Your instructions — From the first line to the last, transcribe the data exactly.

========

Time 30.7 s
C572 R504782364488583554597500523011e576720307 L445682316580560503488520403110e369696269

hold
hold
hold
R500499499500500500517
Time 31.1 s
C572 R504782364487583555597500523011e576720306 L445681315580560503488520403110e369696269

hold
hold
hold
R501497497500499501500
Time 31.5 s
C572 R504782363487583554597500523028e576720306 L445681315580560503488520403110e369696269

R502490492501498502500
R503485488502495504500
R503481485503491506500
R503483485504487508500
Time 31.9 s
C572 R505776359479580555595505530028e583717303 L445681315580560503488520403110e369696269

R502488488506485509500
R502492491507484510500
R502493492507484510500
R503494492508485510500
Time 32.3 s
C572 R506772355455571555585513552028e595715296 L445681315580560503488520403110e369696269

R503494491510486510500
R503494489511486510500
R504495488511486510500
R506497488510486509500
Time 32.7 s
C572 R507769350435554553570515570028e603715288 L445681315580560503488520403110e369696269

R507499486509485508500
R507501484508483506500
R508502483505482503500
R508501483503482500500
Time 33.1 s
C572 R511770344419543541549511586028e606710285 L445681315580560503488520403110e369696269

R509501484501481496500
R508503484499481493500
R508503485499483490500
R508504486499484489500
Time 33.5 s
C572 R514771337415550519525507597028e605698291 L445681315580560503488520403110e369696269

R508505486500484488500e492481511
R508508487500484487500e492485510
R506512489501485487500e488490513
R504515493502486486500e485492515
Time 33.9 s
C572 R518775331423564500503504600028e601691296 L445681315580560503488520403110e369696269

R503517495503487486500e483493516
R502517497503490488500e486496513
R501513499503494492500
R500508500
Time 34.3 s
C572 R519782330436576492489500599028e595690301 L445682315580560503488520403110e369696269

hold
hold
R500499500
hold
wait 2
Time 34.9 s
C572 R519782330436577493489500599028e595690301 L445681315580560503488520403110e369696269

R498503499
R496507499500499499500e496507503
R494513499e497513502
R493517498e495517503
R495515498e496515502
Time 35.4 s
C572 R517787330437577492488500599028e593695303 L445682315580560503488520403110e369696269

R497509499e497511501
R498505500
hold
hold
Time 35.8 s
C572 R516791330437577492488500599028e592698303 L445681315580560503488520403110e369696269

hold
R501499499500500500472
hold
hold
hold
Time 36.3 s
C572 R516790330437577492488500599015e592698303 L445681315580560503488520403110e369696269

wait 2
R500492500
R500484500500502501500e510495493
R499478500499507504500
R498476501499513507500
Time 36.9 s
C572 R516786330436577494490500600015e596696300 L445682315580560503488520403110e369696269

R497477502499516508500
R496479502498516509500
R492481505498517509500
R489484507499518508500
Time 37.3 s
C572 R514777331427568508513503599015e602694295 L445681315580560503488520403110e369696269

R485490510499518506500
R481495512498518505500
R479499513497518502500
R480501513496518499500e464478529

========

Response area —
Time 30.7 s
C572 R504782364488583554597500523011e576720307 L445682316580560503488520403110e369696269

hold
hold
hold
R500499499500500500517
Time 31.1 s
C572 R504782364487583555597500523011e576720306 L445681315580560503488520403110e369696269

hold
hold
hold
R501497497500499501500
Time 31.5 s
C572 R504782363487583554597500523028e576720306 L445681315580560503488520403110e369696269

R502490492501498502500
R503485488502495504500
R503481485503491506500
R503483485504487508500
Time 31.9 s
C572 R505776359479580555595505530028e583717303 L445681315580560503488520403110e369696269

R502488488506485509500
R502492491507484510500
R502493492507484510500
R503494492508485510500
Time 32.3 s
C572 R506772355455571555585513552028e595715296 L445681315580560503488520403110e369696269

R503494491510486510500
R503494489511486510500
R504495488511486510500
R506497488510486509500
Time 32.7 s
C572 R507769350435554553570515570028e603715288 L445681315580560503488520403110e369696269

R507499486509485508500
R507501484508483506500
R508502483505482503500
R508501483503482500500
Time 33.1 s
C572 R511770344419543541549511586028e606710285 L445681315580560503488520403110e369696269

R509501484501481496500
R508503484499481493500
R508503485499483490500
R508504486499484489500
Time 33.5 s
C572 R514771337415550519525507597028e605698291 L445681315580560503488520403110e369696269

R508505486500484488500e492481511
R508508487500484487500e492485510
R506512489501485487500e488490513
R504515493502486486500e485492515
Time 33.9 s
C572 R518775331423564500503504600028e601691296 L445681315580560503488520403110e369696269

R503517495503487486500e483493516
R502517497503490488500e486496513
R501513499503494492500
R500508500
Time 34.3 s
C572 R519782330436576492489500599028e595690301 L445682315580560503488520403110e369696269

hold
hold
R500499500
hold
wait 2
Time 34.9 s
C572 R519782330436577493489500599028e595690301 L445681315580560503488520403110e369696269

R498503499
R496507499500499499500e496507503
R494513499e497513502
R493517498e495517503
R495515498e496515502
Time 35.4 s
C572 R517787330437577492488500599028e593695303 L445682315580560503488520403110e369696269

R497509499e497511501
R498505500
hold
hold
Time 35.8 s
C572 R516791330437577492488500599028e592698303 L445681315580560503488520403110e369696269

hold
R501499499500500500472
hold
hold
hold
Time 36.3 s
C572 R516790330437577492488500599015e592698303 L445681315580560503488520403110e369696269

wait 2
R500492500
R500484500500502501500e510495493
R499478500499507504500
R498476501499513507500
Time 36.9 s
C572 R516786330436577494490500600015e596696300 L445682315580560503488520403110e369696269

R497477502499516508500
R496479502498516509500
R492481505498517509500
R489484507499518508500
Time 37.3 s
C572 R514777331427568508513503599015e602694295 L445681315580560503488520403110e369696269

R485490510499518506500
R481495512498518505500
R479499513497518502500
R480501513496518499500e464478529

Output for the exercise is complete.